Reason, May 2008 The cover story eviscerates the tactics the White House is using to cover up the true cost of the Iraq and Afghanistan wars. Instead of including war-related costs in the annual defense budget, the DoD files requests for war money as emergency supplemental dollars, “which, conveniently for the administration, does not get counted in deficit projections.” A column rails against the “raging decency epidemic” that’s sweeping Hollywood. But “even as the floodtides of rectitude threaten to give us all a cleansing soak, the Culture War’s most dogged mercenaries grow increasingly desperate to sound notes of alarm.” Another column amusingly complains about the youth community service plans included in all three candidates’ platforms.
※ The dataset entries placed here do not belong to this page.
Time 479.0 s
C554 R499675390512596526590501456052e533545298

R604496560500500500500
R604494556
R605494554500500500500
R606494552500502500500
The writer notes that “the coming McCain-Obama contest holds great promise for those who hope to see the day when youth are expected to perform nearly free labor as a matter of federal policy.” 
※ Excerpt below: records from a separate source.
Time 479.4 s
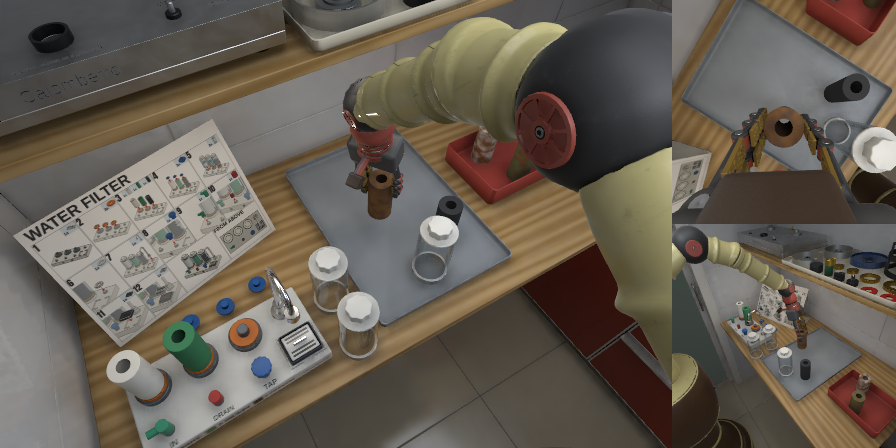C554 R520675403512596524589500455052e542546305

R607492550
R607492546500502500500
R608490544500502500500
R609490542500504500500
Washington Monthly, April 2008
In the cover story, a former factory inspector reveals how companies avoid disclosing their labor practices and how factories overseas resist complying with regulations. Though private monitors hired by companies can motivate factories to clean up their practices, they are often one step behind the workplaces they inspect—where forged timecards and threats keep workers from speaking to monitors. Companies can also choose private monitoring firms—who “specialize in performing as many brief, understaffed inspections as they can fit in a day in order to maximize their own profits”—to intentionally avoid knowledge of abuse. A piece considers the motivations of disgraced Louisiana Rep. William Jefferson, tracing his path from underprivileged child in segregated Louisiana to Harvard Law idealist to corrupted government official. Jefferson today “bears little resemblance to the brave mother who stood up to a redneck sheriff,” and his upcoming trial could bring unwanted media attention to a Democratic scandal in an election year.
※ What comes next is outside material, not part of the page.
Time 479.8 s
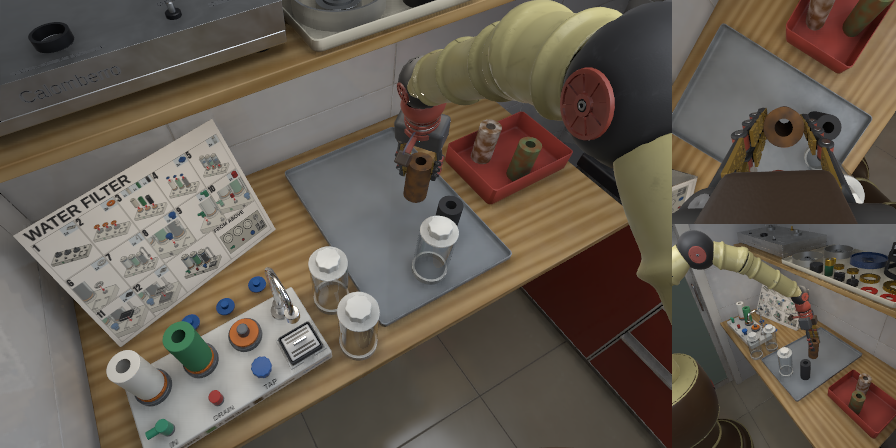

Time, May 19 The cover package dispenses with Clinton could-win-if scenarios and pre-emptively hands the Democratic nomination to Barack Obama. Joe Klein’s op-ed declares Hillary Clinton’s loss could be tied to her campaign tactics, which “appeared very old and clichéd to Obama’s legion of young supporters, who were the real game changers in this year of extraordinary turnouts.” A post-mortem piece lists “five big mistakes” of Clinton’s campaign—the primary being that she “misjudged the mood. … In a cycle that has been all about change, Clinton chose an incumbent’s strategy, running on experience, preparedness, inevitability—and the power of the strongest brand name in Democratic politics.” A review of James Frey’s first work of fiction marketed as such cautiously praises the book. The author “has a history of having a little too much fun with facts, among other controlled substances,” but as a novelist, “he may finally have found a job where that’s not a problem.”

Must Read
New York goes underground with the city employees who repair and clean the subway tracks, exposing horrific working conditions.

Must Skip
Don’t bother with Vanity Fair’s Bobby Kennedy cover package, unless you’re in the mood for a Camelot nostalgia fest.

Best Politics Piece
Washington Monthly explains why the scandal-ridden Rep. William Jefferson was re-elected to Congress after alleged bribe money was discovered in his freezer: “[H]is victory showed how much people in his district despised Washington. If he was a crook, well send him back with the crooks.”

Best Culture Piece
The New Yorker explores the phenomenon of taste as it profiles a chef’s attempt to save his tongue from cancer.

Latest to the Party
Reason interviewsThe Wire co-creator Ed Burns on how to solve inner-city crime. Didn’t the media wind up their romance with the HBO series in March?